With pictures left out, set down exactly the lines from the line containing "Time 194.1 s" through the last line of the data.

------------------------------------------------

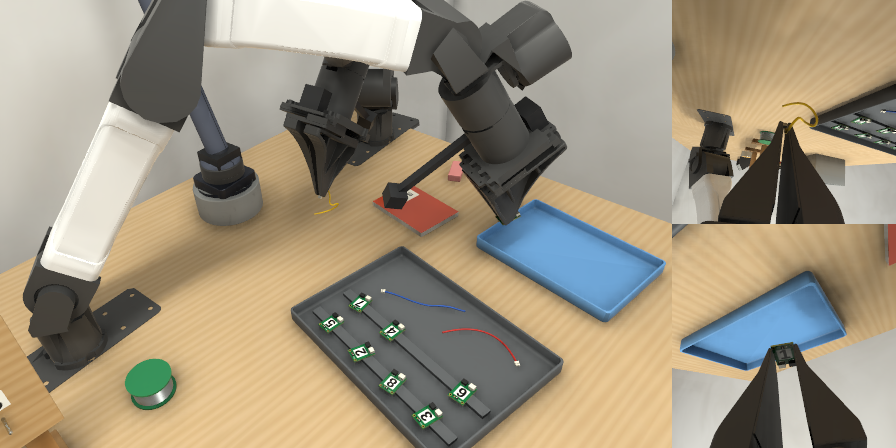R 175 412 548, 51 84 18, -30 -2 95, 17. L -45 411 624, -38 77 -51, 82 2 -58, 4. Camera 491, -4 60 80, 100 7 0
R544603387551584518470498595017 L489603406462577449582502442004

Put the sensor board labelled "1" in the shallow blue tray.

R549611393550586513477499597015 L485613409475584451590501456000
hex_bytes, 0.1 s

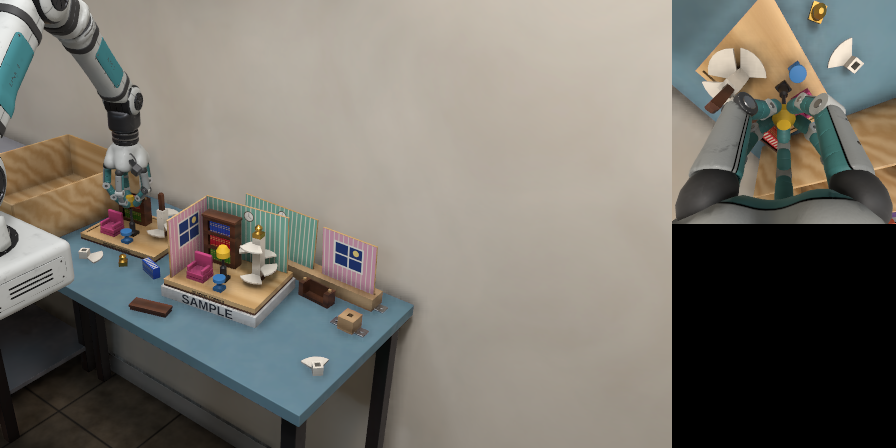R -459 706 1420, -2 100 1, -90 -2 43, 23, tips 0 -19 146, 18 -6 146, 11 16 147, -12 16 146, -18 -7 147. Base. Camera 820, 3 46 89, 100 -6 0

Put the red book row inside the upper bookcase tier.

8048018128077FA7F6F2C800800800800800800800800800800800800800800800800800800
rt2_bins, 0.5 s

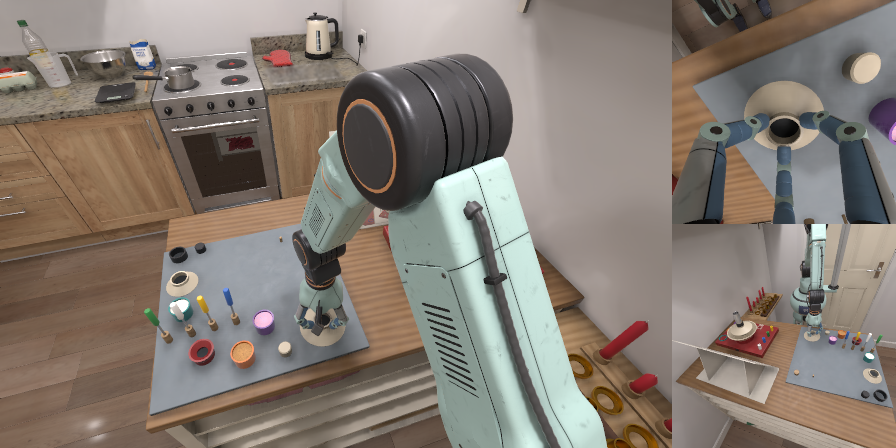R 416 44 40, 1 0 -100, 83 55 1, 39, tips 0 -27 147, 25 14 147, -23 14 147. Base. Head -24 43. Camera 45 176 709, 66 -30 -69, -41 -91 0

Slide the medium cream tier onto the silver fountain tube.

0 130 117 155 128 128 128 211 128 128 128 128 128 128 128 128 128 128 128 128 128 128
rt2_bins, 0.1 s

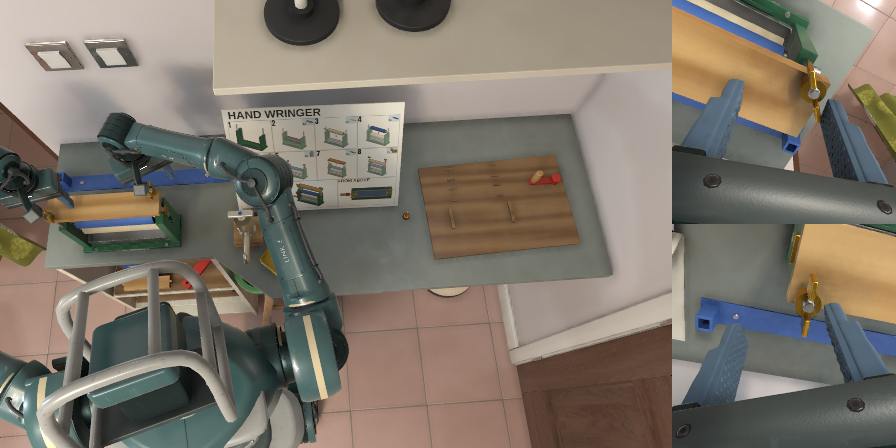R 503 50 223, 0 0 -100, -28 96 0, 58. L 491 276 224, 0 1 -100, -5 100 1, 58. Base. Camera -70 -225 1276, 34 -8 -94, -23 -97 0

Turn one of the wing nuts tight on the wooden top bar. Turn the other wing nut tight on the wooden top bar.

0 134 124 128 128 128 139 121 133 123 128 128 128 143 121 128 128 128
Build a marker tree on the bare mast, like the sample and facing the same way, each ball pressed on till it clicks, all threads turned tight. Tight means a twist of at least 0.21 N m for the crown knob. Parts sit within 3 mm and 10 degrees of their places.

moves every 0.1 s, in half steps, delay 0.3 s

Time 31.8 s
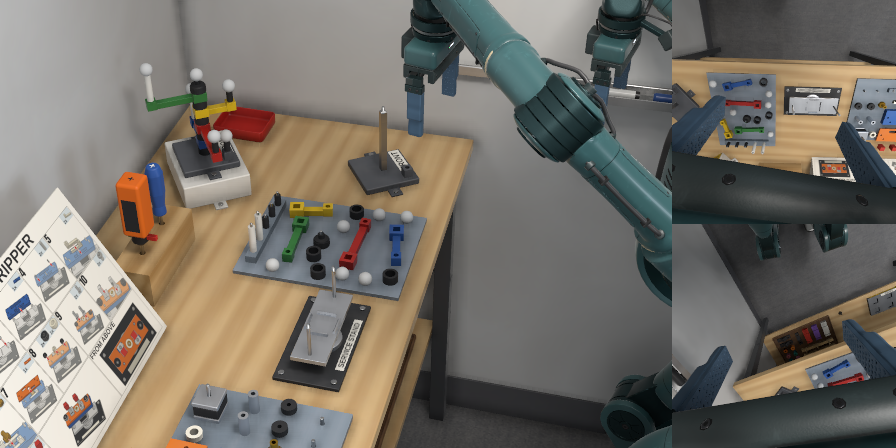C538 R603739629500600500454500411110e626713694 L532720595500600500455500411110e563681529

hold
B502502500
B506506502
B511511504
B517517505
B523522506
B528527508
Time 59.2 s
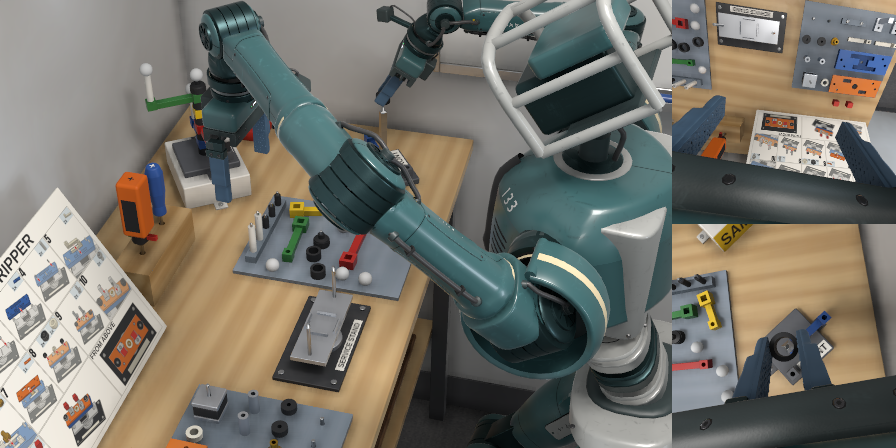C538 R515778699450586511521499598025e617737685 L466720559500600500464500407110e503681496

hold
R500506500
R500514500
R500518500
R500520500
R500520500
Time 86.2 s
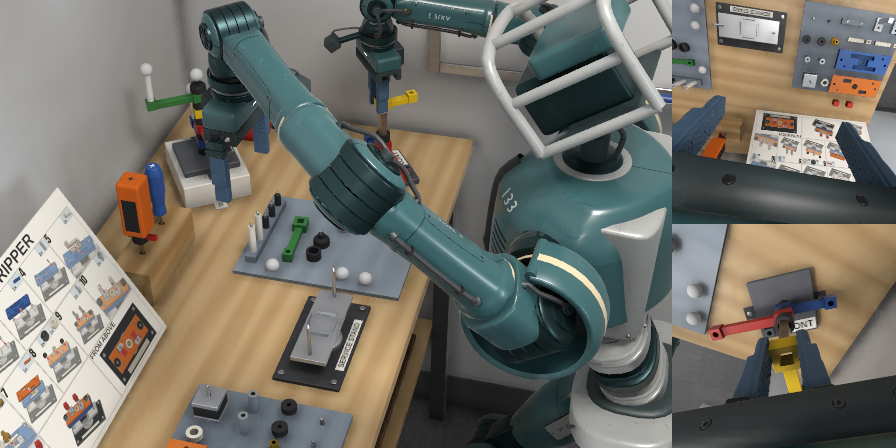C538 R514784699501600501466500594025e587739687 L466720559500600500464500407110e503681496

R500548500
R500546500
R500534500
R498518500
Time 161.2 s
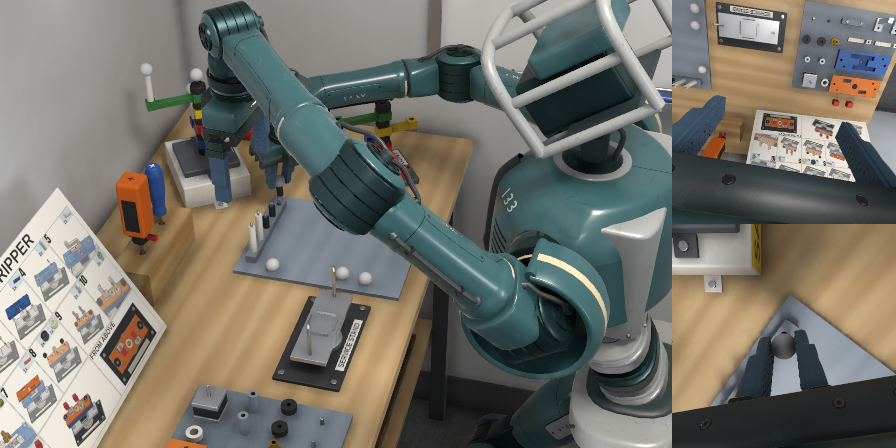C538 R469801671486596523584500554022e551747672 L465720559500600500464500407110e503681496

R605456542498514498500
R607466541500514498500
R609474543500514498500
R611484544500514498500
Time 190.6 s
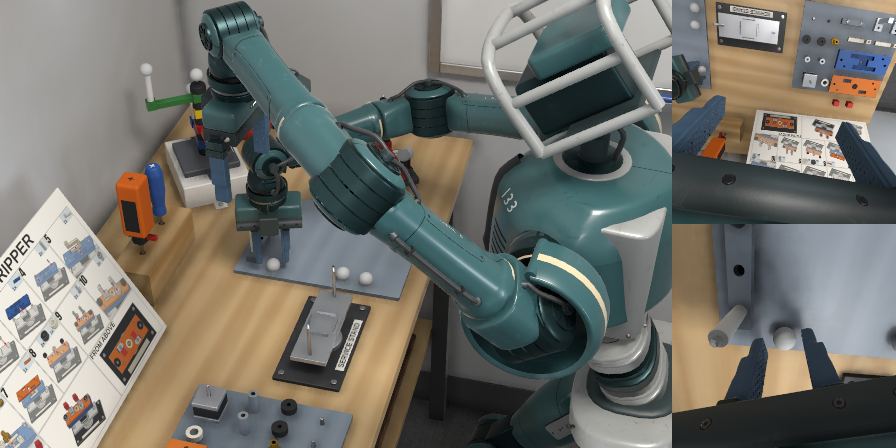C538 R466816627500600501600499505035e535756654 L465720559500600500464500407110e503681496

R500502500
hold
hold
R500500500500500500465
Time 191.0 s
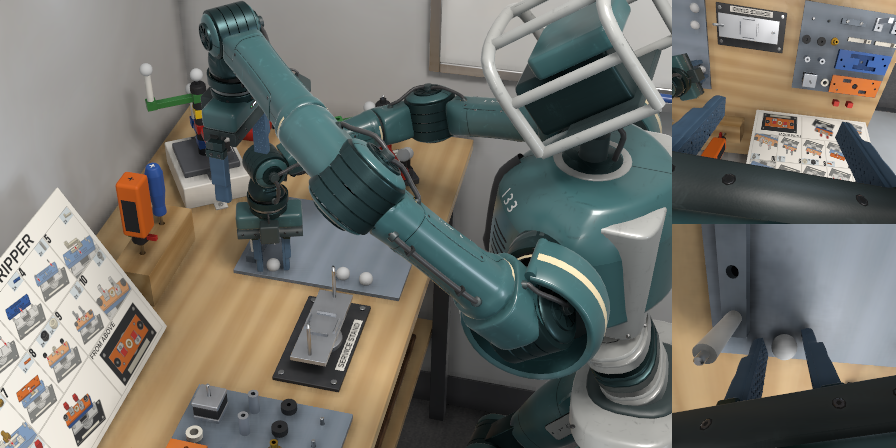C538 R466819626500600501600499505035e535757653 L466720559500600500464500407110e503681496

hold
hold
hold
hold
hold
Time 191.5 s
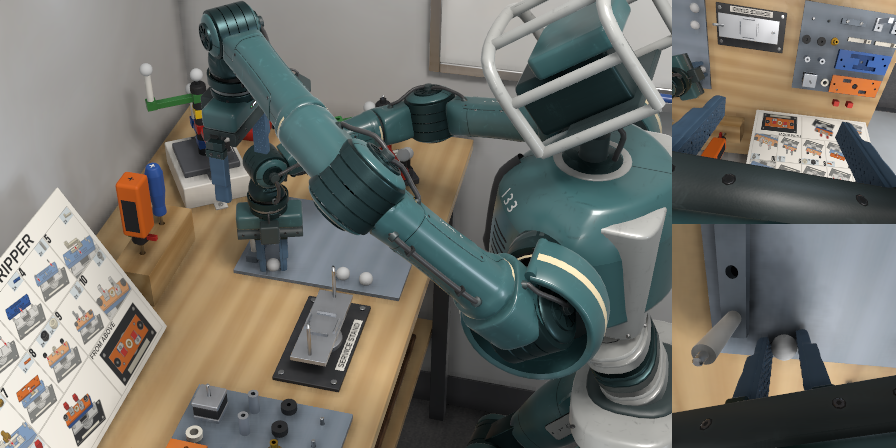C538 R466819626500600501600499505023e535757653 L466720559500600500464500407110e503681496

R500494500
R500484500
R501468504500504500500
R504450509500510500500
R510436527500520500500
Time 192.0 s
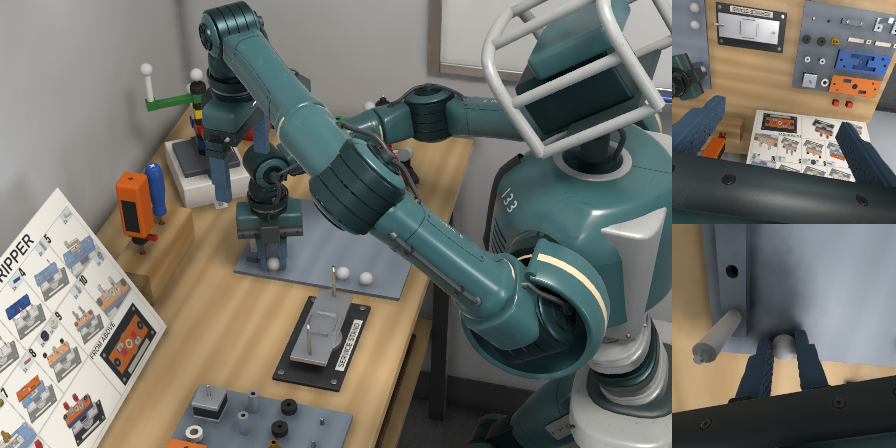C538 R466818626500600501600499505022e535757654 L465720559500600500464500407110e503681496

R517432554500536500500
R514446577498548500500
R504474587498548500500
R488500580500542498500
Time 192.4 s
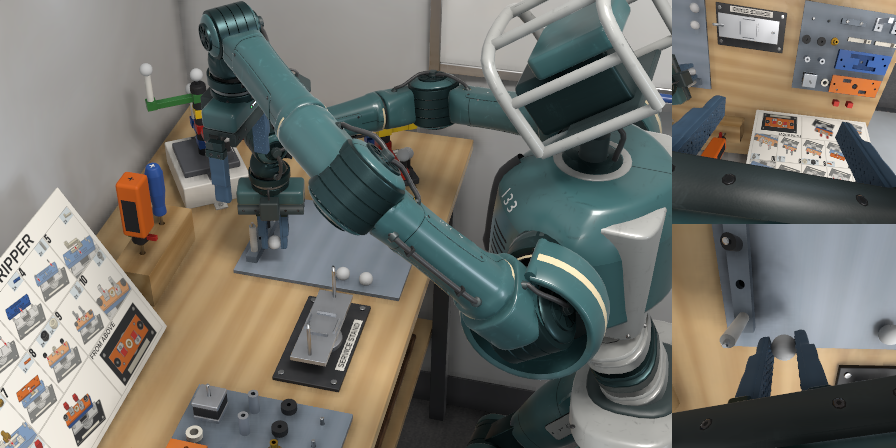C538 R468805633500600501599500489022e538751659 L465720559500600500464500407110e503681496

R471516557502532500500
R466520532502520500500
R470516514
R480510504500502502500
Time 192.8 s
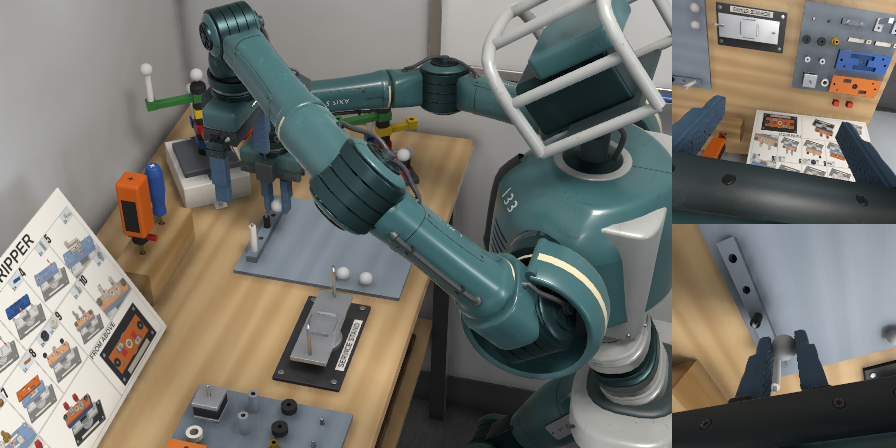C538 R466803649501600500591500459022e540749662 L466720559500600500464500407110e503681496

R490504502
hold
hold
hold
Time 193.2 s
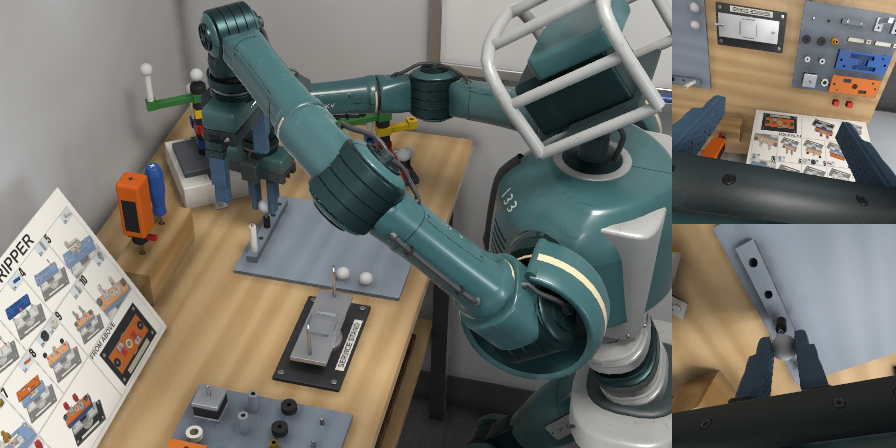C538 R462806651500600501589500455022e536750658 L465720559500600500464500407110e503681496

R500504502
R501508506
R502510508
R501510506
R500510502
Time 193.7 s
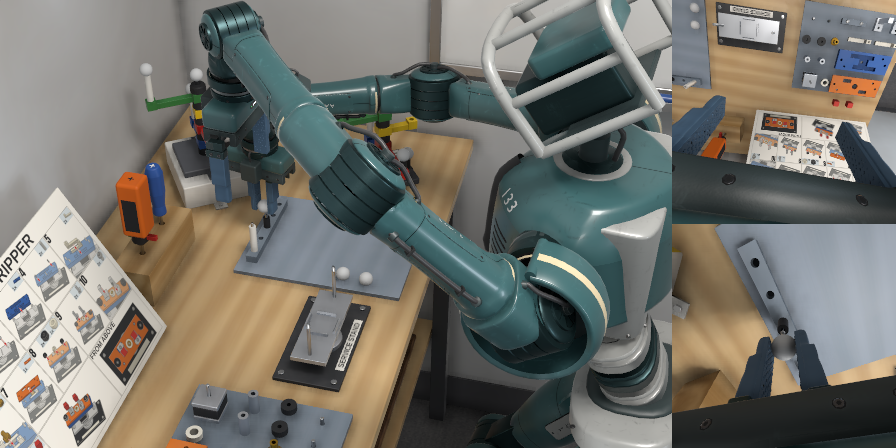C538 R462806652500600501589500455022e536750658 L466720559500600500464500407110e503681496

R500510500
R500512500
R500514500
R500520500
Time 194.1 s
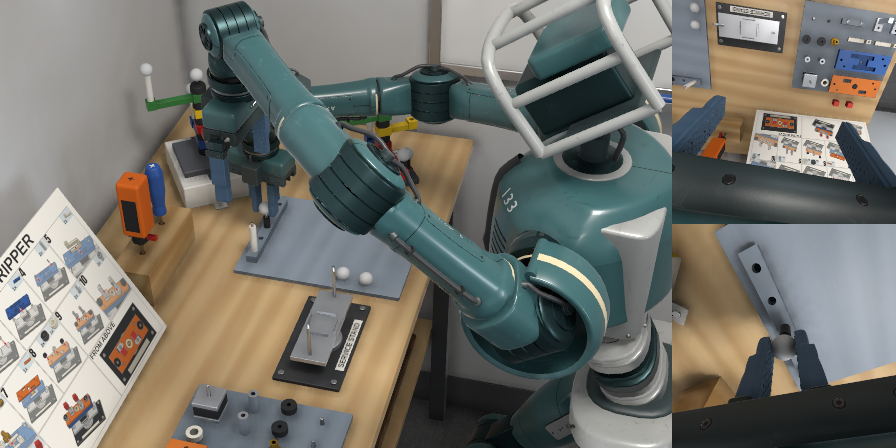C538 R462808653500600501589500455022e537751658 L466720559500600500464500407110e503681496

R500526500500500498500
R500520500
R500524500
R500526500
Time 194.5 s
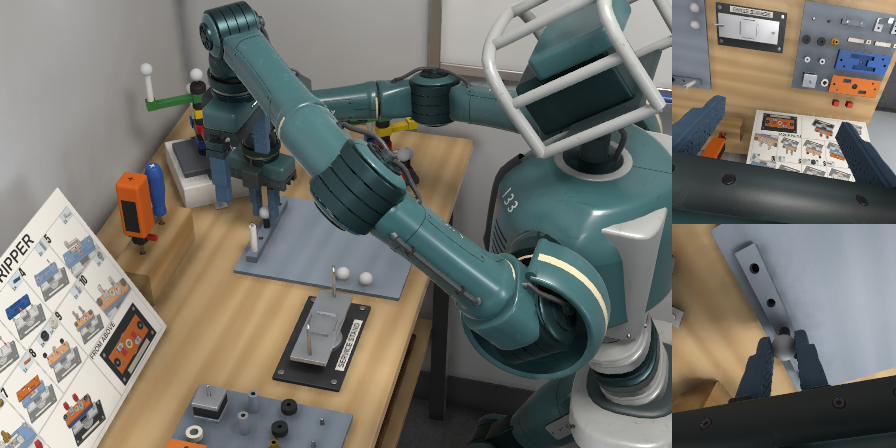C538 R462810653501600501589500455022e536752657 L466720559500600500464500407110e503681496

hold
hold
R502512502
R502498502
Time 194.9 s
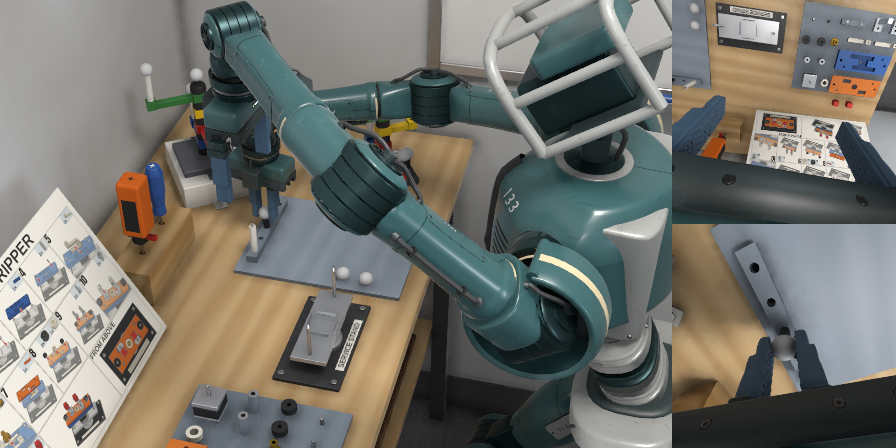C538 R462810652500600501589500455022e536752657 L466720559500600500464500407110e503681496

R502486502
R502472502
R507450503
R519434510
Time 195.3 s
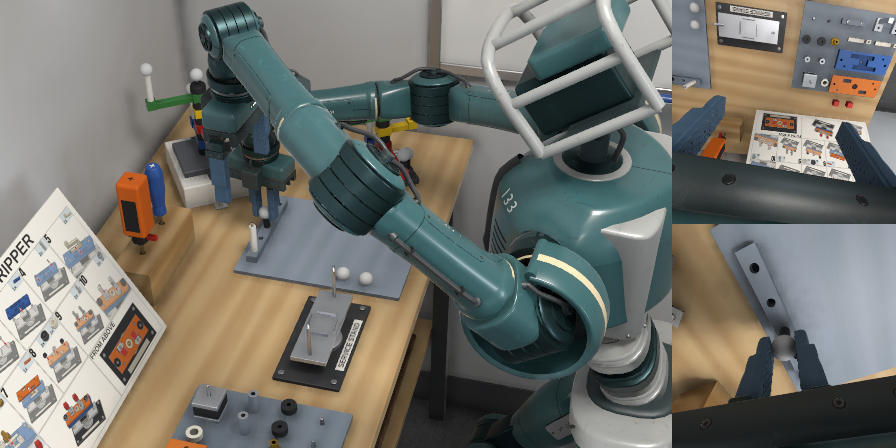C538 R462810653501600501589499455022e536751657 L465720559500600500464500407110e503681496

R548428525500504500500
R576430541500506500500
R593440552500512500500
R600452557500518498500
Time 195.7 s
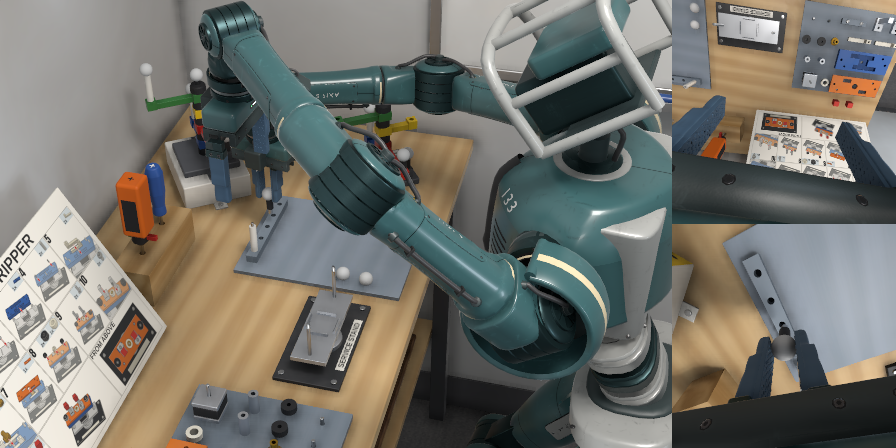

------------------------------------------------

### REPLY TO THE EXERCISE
Time 194.1 s
C538 R462808653500600501589500455022e537751658 L466720559500600500464500407110e503681496

R500526500500500498500
R500520500
R500524500
R500526500
Time 194.5 s
C538 R462810653501600501589500455022e536752657 L466720559500600500464500407110e503681496

hold
hold
R502512502
R502498502
Time 194.9 s
C538 R462810652500600501589500455022e536752657 L466720559500600500464500407110e503681496

R502486502
R502472502
R507450503
R519434510
Time 195.3 s
C538 R462810653501600501589499455022e536751657 L465720559500600500464500407110e503681496

R548428525500504500500
R576430541500506500500
R593440552500512500500
R600452557500518498500
Time 195.7 s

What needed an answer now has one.